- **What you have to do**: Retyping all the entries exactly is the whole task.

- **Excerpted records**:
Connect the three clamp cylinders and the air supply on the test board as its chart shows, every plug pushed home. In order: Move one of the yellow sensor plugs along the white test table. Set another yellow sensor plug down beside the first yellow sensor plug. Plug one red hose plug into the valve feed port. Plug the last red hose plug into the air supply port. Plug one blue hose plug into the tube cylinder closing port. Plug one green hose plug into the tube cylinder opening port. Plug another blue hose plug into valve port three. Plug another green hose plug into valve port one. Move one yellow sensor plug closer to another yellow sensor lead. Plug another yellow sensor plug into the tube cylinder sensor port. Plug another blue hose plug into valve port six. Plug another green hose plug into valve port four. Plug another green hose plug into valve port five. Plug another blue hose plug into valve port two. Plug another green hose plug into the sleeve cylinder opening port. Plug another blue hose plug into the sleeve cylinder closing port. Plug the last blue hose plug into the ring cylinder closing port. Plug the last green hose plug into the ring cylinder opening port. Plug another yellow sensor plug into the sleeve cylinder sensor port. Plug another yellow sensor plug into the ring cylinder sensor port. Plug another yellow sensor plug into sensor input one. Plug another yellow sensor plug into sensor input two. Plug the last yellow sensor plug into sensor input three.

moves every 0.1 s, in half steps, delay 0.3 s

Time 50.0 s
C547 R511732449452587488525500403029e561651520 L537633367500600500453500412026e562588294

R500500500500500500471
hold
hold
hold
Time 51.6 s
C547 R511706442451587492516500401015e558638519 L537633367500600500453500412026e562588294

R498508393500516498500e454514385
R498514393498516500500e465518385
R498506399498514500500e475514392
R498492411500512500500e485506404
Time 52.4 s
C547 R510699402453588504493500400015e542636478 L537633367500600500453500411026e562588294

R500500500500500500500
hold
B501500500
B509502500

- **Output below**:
Connect the three clamp cylinders and the air supply on the test board as its chart shows, every plug pushed home. In order: Move one of the yellow sensor plugs along the white test table. Set another yellow sensor plug down beside the first yellow sensor plug. Plug one red hose plug into the valve feed port. Plug the last red hose plug into the air supply port. Plug one blue hose plug into the tube cylinder closing port. Plug one green hose plug into the tube cylinder opening port. Plug another blue hose plug into valve port three. Plug another green hose plug into valve port one. Move one yellow sensor plug closer to another yellow sensor lead. Plug another yellow sensor plug into the tube cylinder sensor port. Plug another blue hose plug into valve port six. Plug another green hose plug into valve port four. Plug another green hose plug into valve port five. Plug another blue hose plug into valve port two. Plug another green hose plug into the sleeve cylinder opening port. Plug another blue hose plug into the sleeve cylinder closing port. Plug the last blue hose plug into the ring cylinder closing port. Plug the last green hose plug into the ring cylinder opening port. Plug another yellow sensor plug into the sleeve cylinder sensor port. Plug another yellow sensor plug into the ring cylinder sensor port. Plug another yellow sensor plug into sensor input one. Plug another yellow sensor plug into sensor input two. Plug the last yellow sensor plug into sensor input three.

moves every 0.1 s, in half steps, delay 0.3 s

Time 50.0 s
C547 R511732449452587488525500403029e561651520 L537633367500600500453500412026e562588294

R500500500500500500471
hold
hold
hold
Time 51.6 s
C547 R511706442451587492516500401015e558638519 L537633367500600500453500412026e562588294

R498508393500516498500e454514385
R498514393498516500500e465518385
R498506399498514500500e475514392
R498492411500512500500e485506404
Time 52.4 s
C547 R510699402453588504493500400015e542636478 L537633367500600500453500411026e562588294

R500500500500500500500
hold
B501500500
B509502500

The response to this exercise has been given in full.